Felisberti et al. (2005) previously investigated the effect of flanker disparity (∼260 arcsec in front or behind) on crowding for a peripheral orientation discrimination task, with variable results. For one participant, crowding was reduced when the target appeared either in front or behind the flankers. For another, crowding only reduced when the target appeared behind the flankers, and for a third it did not matter whether the target and flankers were presented at the same or different depths (i.e., no change in crowding). The variability in these results may be due to the fact that each participant demonstrated a different level of threshold elevation for the target-flanker separation employed (Felisberti et al., 2005). Here we took a different approach: Rather than fixing stimulus conditions such that the threshold elevation varied amongst individuals, we adopted stimulus configurations that ensured a consistent and significant threshold elevation when flankers were presented with the target for each participant. Flanker-target separations were chosen on the basis of thresholds being elevated approximately threefold. We then proceeded to establish the characteristics of disparity-based crowding. However, it is possible that the level of asymmetry for crossed versus uncrossed disparity is related to the magnitude of crowding. In situations where crowding effects are small (e.g., larger target-flank distances) the asymmetry may be less pronounced. To verify this, crowding was remeasured for one participant at a larger eccentricity (4.5°) where threshold elevation was greater (i.e., more crowding), and we found that the degree of asymmetry between crossed and uncrossed disparities was consistent in direction but much more marked in magnitude. We speculate that the degree of asymmetry may be proportional to eccentricity, though clearly more data would be required to quantify the precise relationship. 

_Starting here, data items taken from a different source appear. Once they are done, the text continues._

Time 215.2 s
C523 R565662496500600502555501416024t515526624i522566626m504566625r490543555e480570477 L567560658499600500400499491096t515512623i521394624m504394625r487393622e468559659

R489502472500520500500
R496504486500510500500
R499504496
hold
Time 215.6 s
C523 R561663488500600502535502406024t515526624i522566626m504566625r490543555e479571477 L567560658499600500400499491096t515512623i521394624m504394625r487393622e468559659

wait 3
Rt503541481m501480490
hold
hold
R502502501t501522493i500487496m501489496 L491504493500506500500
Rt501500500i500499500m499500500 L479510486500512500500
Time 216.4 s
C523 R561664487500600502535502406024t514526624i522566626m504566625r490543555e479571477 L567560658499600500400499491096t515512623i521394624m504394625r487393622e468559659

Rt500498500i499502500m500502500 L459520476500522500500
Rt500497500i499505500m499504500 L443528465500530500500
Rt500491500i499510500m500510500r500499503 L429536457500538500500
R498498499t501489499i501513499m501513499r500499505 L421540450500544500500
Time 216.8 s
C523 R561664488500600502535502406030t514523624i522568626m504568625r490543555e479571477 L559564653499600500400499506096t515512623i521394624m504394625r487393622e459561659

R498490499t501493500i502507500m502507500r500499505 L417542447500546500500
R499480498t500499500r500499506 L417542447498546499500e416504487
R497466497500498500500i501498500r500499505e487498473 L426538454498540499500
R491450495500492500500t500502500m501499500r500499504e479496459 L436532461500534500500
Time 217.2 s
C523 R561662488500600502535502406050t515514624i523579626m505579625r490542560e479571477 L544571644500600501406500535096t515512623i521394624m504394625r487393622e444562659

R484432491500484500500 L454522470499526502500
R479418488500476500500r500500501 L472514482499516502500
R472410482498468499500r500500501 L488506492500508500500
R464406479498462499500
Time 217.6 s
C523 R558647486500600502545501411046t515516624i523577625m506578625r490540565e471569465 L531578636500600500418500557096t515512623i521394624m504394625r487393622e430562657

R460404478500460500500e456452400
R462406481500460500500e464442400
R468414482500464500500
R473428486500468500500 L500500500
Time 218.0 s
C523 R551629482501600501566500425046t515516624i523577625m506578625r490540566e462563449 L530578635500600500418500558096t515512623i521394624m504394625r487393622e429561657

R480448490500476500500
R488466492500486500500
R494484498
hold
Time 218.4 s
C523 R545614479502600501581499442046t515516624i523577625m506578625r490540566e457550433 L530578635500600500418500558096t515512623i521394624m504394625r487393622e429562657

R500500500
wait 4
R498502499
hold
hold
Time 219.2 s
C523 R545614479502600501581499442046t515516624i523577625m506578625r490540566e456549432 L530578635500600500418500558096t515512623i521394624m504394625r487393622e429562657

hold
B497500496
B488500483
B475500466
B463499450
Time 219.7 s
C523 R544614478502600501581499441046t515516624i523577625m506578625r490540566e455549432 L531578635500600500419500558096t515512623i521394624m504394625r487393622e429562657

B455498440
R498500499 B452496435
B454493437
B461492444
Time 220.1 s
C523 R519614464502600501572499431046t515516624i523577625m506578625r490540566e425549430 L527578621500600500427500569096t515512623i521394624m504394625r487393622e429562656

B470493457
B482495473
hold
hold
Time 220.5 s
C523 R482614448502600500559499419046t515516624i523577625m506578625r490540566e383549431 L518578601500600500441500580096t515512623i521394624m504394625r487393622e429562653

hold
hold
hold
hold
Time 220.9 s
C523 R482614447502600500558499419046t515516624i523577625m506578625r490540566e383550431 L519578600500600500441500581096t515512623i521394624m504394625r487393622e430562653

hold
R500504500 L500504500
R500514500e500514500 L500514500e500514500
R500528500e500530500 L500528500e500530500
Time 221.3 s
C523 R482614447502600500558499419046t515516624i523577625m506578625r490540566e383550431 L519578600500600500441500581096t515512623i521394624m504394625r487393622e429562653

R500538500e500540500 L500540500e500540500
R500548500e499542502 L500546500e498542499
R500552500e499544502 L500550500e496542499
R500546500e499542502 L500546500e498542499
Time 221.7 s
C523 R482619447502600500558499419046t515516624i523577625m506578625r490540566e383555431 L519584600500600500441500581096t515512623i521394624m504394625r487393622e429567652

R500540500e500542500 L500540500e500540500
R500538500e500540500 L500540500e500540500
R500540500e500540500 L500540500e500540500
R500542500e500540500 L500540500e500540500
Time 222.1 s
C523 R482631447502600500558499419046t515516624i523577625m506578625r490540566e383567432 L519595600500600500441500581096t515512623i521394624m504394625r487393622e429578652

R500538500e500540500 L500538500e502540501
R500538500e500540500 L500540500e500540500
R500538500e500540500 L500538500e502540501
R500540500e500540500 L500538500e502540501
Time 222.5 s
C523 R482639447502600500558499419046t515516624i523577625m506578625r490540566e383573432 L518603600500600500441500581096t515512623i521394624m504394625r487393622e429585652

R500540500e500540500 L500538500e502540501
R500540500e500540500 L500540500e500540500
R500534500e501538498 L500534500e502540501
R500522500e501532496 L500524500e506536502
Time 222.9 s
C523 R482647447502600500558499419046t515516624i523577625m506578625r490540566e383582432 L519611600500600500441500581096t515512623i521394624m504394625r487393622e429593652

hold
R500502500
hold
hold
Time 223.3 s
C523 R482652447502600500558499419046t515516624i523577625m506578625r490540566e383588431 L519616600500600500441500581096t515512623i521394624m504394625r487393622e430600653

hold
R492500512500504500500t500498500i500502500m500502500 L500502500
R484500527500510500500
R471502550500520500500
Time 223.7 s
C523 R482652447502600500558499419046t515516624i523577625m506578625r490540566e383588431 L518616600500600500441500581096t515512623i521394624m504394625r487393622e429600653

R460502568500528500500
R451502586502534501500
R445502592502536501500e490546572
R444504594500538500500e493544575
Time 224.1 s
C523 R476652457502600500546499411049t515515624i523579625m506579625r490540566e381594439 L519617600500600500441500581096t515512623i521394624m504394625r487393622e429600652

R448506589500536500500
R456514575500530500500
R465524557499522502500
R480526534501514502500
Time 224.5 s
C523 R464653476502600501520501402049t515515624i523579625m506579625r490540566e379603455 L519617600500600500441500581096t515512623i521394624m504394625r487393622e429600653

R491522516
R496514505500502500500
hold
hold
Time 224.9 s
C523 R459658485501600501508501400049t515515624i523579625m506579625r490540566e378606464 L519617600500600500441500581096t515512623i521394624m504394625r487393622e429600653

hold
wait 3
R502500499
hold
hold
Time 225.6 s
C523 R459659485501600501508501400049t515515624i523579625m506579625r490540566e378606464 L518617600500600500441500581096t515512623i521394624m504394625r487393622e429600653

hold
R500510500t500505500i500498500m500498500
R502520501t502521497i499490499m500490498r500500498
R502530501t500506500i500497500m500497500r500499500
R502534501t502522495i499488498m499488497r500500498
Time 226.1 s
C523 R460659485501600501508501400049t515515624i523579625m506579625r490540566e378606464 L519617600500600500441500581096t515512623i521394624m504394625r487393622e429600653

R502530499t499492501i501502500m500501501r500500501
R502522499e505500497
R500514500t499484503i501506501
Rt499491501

A potential source for the asymmetry in disparity-based crowding could be that asymmetries in disparity may act as a cue to occlusion relationships between objects. Closer objects can be assumed to occlude objects perceived to be further away. Flankers presented at crossed disparities relative to the target may have acted like a perceptual occluder, even though they never physically obscured the target, in a similar way that depth ordering of stimuli modulates motion-induced blindness (Graf, Adams, & Lages, 2002). 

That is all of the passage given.